The deterioration diagnosis system according to claim 1, wherein the deterioration diagnosis system is configured to include a calculation unit that obtains the reflectance _RL for each. 8. The deterioration diagnosis system according to claim 7, wherein the light source is configured to include a plurality of light emitting elements that emit monochromatic light. 9. The deterioration diagnosis apparatus according to claim 8, wherein the peak wavelength of the monochromatic light is 660 nm or more and 850 nm or less. 10. The deterioration diagnosis system according to claim 9, wherein the light emitting element is a light emitting diode. 11. The wavelength selecting means includes a switching means for causing only the light emitted from any one of the light emitting elements to enter the reference light guide means or the illumination light guide means.

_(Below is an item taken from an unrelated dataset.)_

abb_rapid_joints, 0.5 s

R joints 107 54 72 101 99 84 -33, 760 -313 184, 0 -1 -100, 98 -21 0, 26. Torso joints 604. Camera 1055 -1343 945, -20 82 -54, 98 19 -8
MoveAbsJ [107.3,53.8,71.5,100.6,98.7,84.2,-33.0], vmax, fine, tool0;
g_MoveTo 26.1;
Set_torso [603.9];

The deterioration diagnosis system according to claim 8, wherein: 12. The deterioration according to claim 7, further comprising an optical coupler for simultaneously introducing the monochromatic light emitted from the plurality of light emitting elements into the reference light guide means or the illumination light guide means. Diagnostic system. 13. The deterioration diagnosis system according to claim 7, wherein the light source emits white light. 14. The deterioration diagnosis system according to claim 13, wherein the light source includes a halogen lamp. 15. The deterioration diagnosis system according to claim 12, wherein the wavelength selection means is configured to include a spectroscope or an optical filter. 16. The deterioration diagnosis system according to claim 7, wherein the illumination light guide means also serves as the reference light guide means. 17. At least one of the light guide means for illumination, the light guide means for light reception, and the light guide means for reference includes a plastic optical fiber. The deterioration diagnosis system according to claim 7.